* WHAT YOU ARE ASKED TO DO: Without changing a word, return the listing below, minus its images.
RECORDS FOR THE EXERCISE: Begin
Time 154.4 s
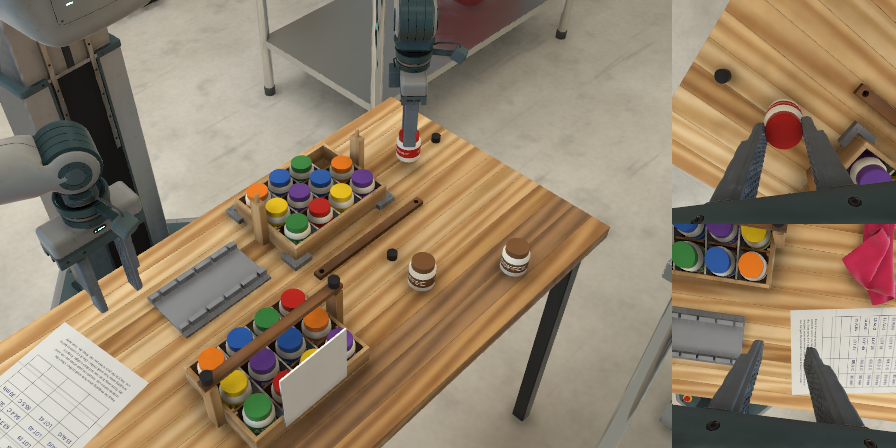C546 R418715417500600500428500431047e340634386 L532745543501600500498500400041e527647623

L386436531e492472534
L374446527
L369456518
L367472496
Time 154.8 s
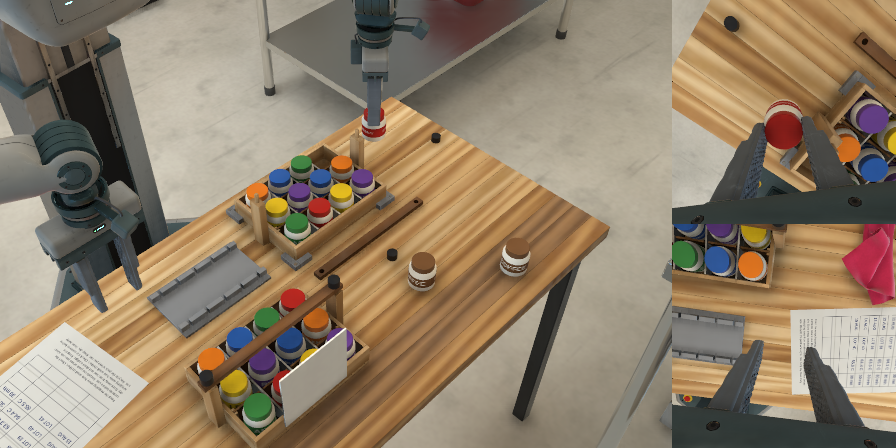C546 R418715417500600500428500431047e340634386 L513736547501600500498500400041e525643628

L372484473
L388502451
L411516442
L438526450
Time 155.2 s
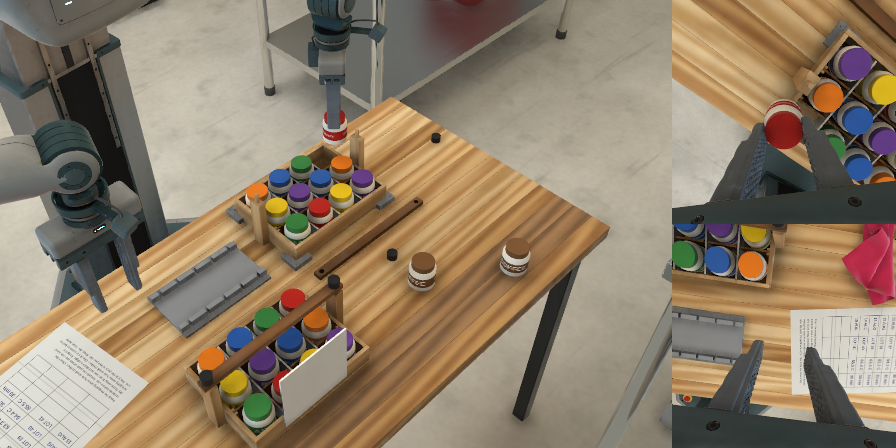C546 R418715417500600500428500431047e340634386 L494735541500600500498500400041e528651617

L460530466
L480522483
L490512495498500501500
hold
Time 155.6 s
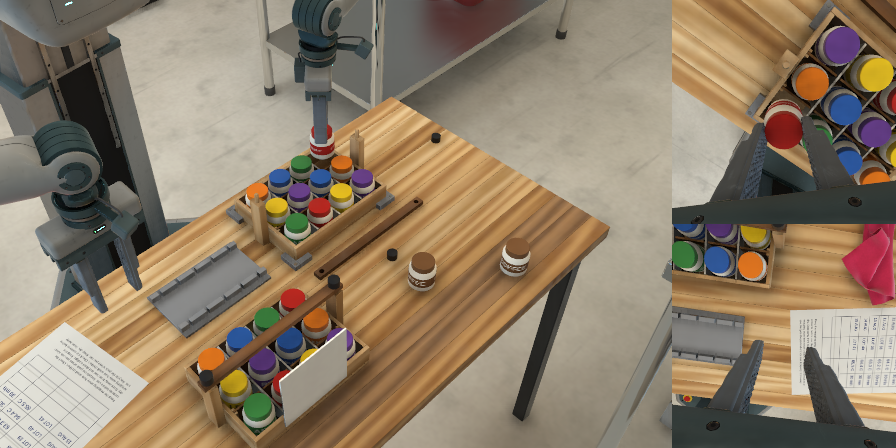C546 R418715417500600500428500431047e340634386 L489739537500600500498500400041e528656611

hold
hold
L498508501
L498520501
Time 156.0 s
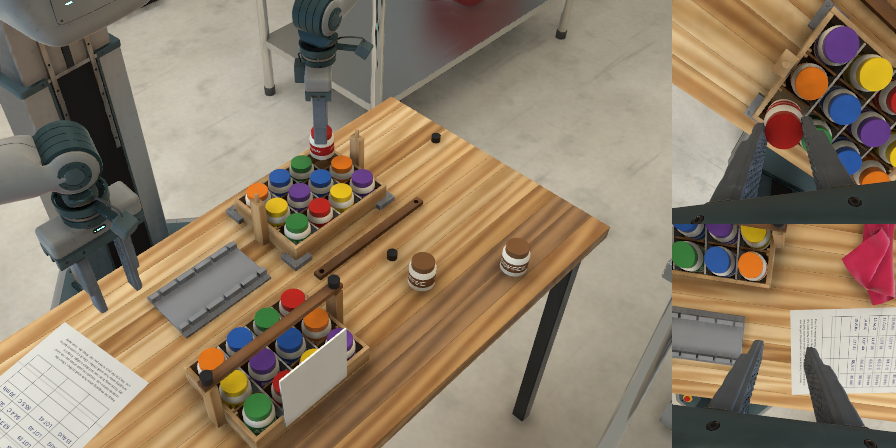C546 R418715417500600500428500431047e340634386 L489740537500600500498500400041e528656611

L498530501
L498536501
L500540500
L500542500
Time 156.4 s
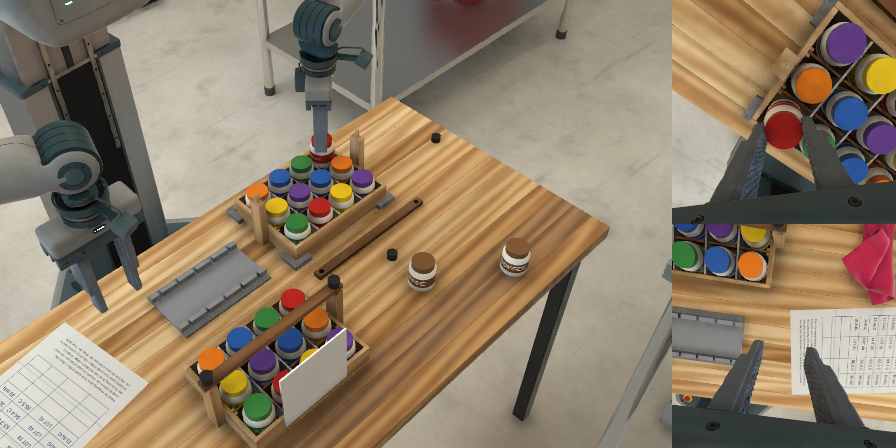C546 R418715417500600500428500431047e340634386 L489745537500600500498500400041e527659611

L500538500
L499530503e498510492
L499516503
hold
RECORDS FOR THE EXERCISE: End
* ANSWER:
Time 154.4 s
C546 R418715417500600500428500431047e340634386 L532745543501600500498500400041e527647623

L386436531e492472534
L374446527
L369456518
L367472496
Time 154.8 s
C546 R418715417500600500428500431047e340634386 L513736547501600500498500400041e525643628

L372484473
L388502451
L411516442
L438526450
Time 155.2 s
C546 R418715417500600500428500431047e340634386 L494735541500600500498500400041e528651617

L460530466
L480522483
L490512495498500501500
hold
Time 155.6 s
C546 R418715417500600500428500431047e340634386 L489739537500600500498500400041e528656611

hold
hold
L498508501
L498520501
Time 156.0 s
C546 R418715417500600500428500431047e340634386 L489740537500600500498500400041e528656611

L498530501
L498536501
L500540500
L500542500
Time 156.4 s
C546 R418715417500600500428500431047e340634386 L489745537500600500498500400041e527659611

L500538500
L499530503e498510492
L499516503
hold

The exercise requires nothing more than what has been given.